I had to be ready to take a bigger approximation, just as I had to be ready to come up with tiny approximations that
could be built into the target behavior.
So now I have
a dog who almost has a roll over. And here’s the place that becomes a dilemma
for many trainers. Should I keep training since things are going well, or should
I quit? I chose to quit. I had other
things to do, and he had been very successful. So, I quit for that session.
A side note: I had not touched Pan during that session
except in the delivery of reinforcers.
Do you always
have to quit on a success like that? Well, it can’t hurt. I don’t know that the research is solid enough to say, “Yes, you must always quit on a high
note!” But I do think it makes the trainer more excited to get started
the next day, and it might have the same effect on La Pooch. So, I prefer to
end my sessions when everyone’s feeling successful.
So the next day
we started where we left off, but Pan didn’t instantly go to rolling almost all the way over. Oh, well. No biggie.
I backed up and clicked flopping onto his side. Then I clicked tipping
onto his back. Then I clicked all the way over.
It didn’t take long for him to get back up to speed. Maybe 5-6 clicks
and we were where we left off the previous day.

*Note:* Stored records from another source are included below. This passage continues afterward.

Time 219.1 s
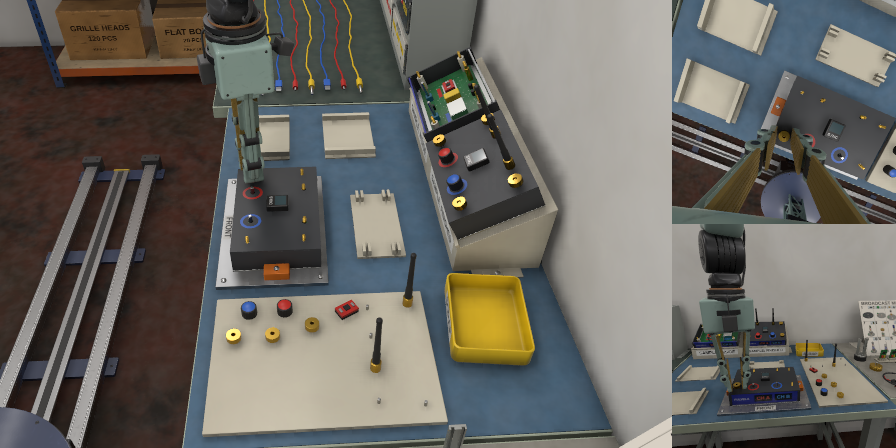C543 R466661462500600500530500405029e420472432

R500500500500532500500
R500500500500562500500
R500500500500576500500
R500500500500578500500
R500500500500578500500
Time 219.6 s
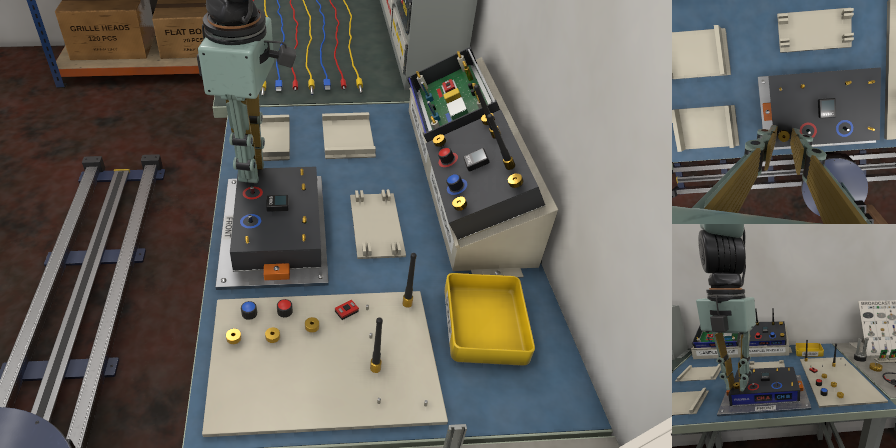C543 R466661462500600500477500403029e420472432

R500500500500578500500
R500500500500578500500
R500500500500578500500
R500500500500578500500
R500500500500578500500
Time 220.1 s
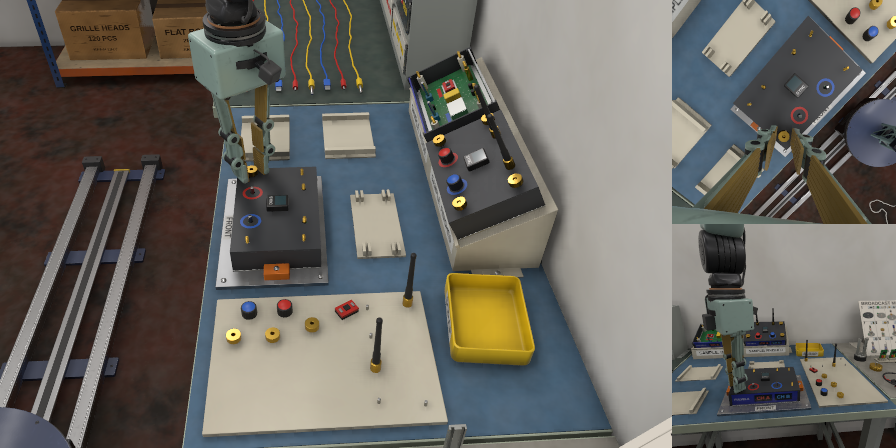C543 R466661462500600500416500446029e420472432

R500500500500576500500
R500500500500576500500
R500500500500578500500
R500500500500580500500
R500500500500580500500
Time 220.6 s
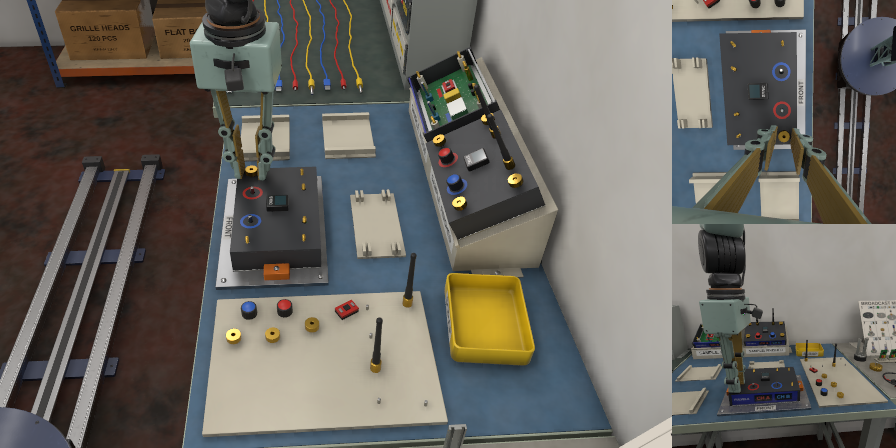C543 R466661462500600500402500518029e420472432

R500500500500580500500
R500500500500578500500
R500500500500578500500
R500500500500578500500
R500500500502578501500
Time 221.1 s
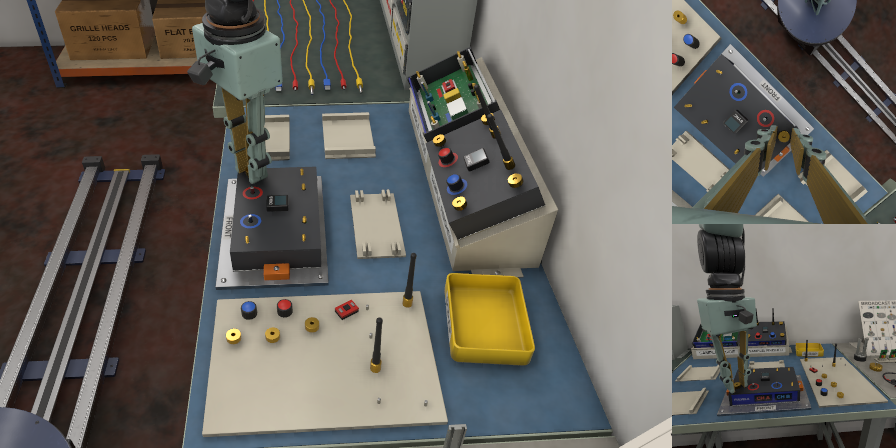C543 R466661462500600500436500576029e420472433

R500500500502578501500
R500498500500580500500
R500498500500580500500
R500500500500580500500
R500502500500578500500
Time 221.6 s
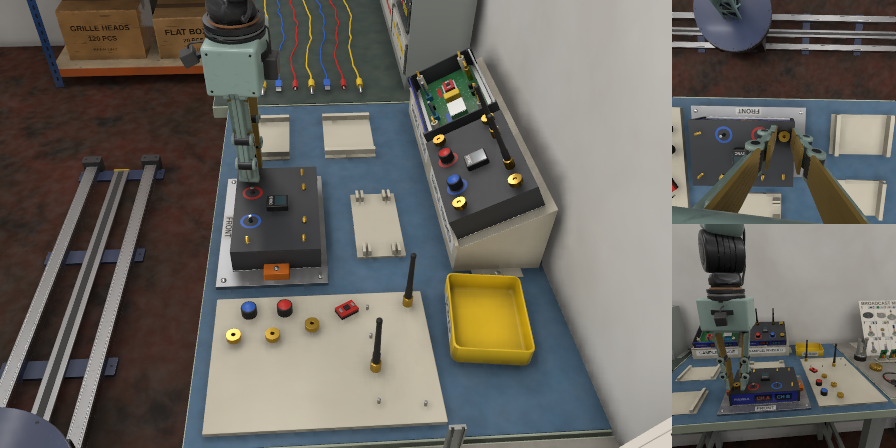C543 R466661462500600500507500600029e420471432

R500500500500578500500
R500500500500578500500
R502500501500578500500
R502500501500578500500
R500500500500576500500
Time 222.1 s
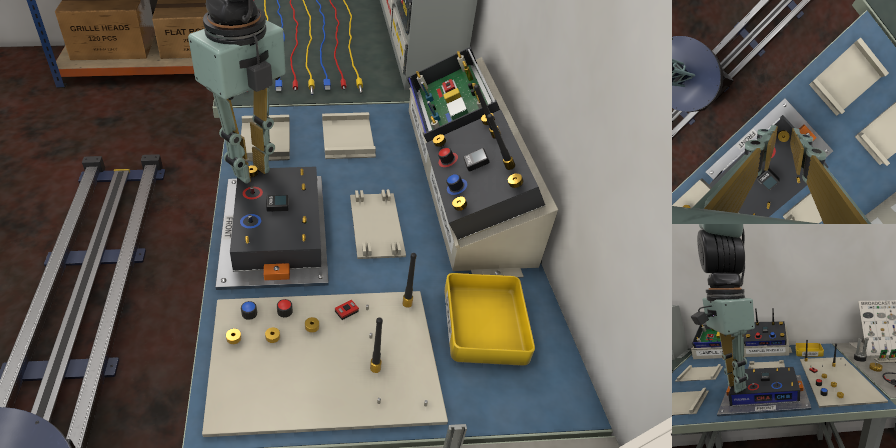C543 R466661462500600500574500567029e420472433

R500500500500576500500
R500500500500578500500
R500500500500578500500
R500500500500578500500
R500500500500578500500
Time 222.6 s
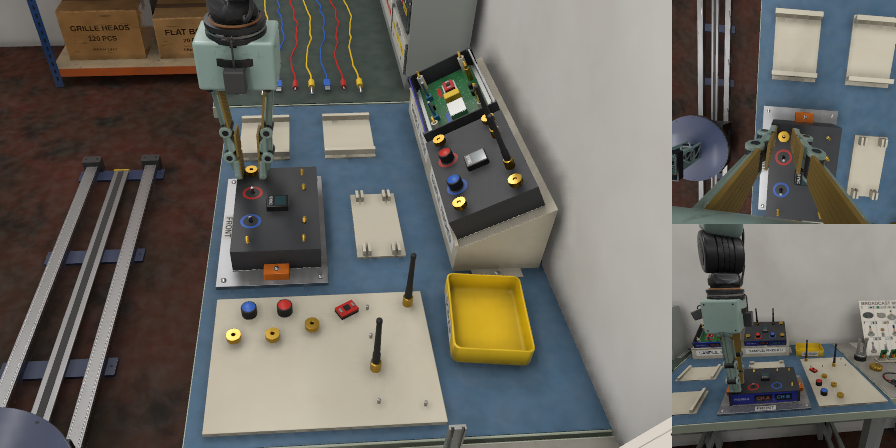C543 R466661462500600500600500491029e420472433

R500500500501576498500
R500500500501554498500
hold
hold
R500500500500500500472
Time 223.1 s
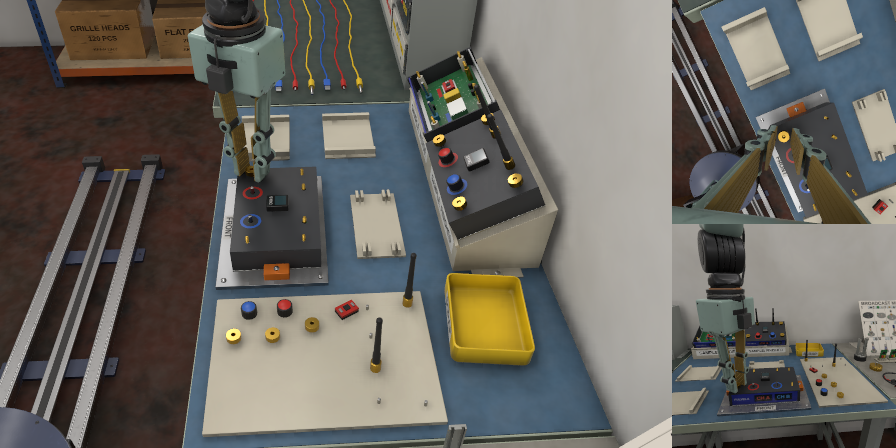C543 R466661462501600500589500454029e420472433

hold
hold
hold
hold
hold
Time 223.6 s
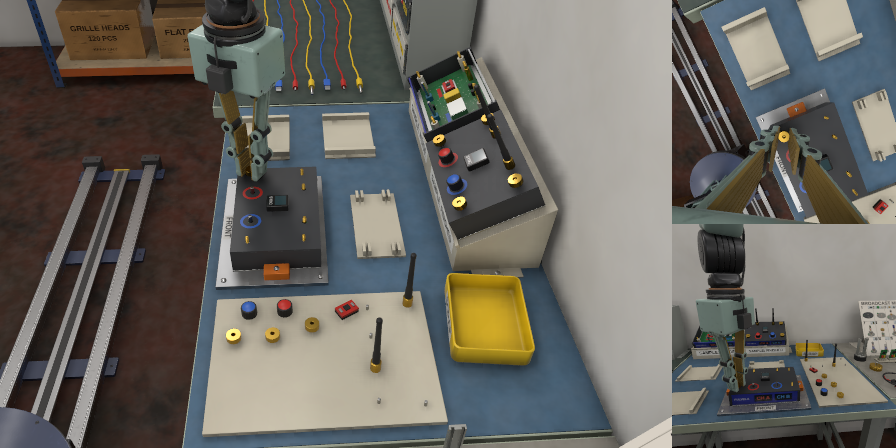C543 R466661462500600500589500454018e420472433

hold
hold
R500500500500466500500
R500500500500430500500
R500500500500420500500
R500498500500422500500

So now what? He went over onto the opposite side and laid there and looked at me.
And twitched his head. And wiggled.
Finally he lifted his head up… CLICK! In just a few clicks, he got
up on his feet at the end of the roll over… that was my target behavior! Yeah!!! I gave him a huge jackpot. (Do jackpots
really work to strengthen behavior better than the usual size of treat? I don’t
know. They make me feel good. I
am part of the training team so my opinion of the process matters, too.)
Stimulus
Control- Getting it On Cue
But the training wasn’t
done. Now I had to add the cue. I
wanted Pan not to just randomly roll over. I wanted him to roll over only when
I said “roll over”. So now when Pan was about to finish rolling over,
I said, “Roll over”, and gave the click and treat for the finished behavior as I had been doing. Then as he was halfway through the roll over, I gave the cue. Gradually
I said the cue earlier and earlier, and finally I could say the cue before he did the behavior and he would drop and roll. Yes. Now I had a dog who would roll over
when I said roll over.
Generalization
Or did I? I had a dog who would roll over when I said “roll over”
in front of the fireplace! When I sat with him in front of the TV in the family
room and said roll over, that wacky dog stood on his back legs and danced, he sat, he laid on his chest, he spun around in
a circle. He did everything but roll over.
I wasn’t surprised! Dogs can be very specific sometimes. This whole “roll over” thing was related to the fireplace area in the library as far as he
was concerned. I was doing the training there because the light was good for
videotaping. So now my poochikins needed to learn that “roll over”
called for the same behavior in the family room that it calls for in the library. And
that required backing up again and starting over. Of course, just as when I had
stopped training for the night, this training session went much more quickly.
It will probably take mini shaping sessions in several rooms of the house before Pan realizes that the words, “roll
over” always call for the same behavior no matter where we are. When he
responds to the cue, “roll over” with the target behavior I’ve taught him in new places where it has not
been specifically trained, we will say his behavior has generalized.
Shaping is the heart and soul of successful clicker training… or for positive reinforcement training without
a clicker. It takes practice, but practice is cheap.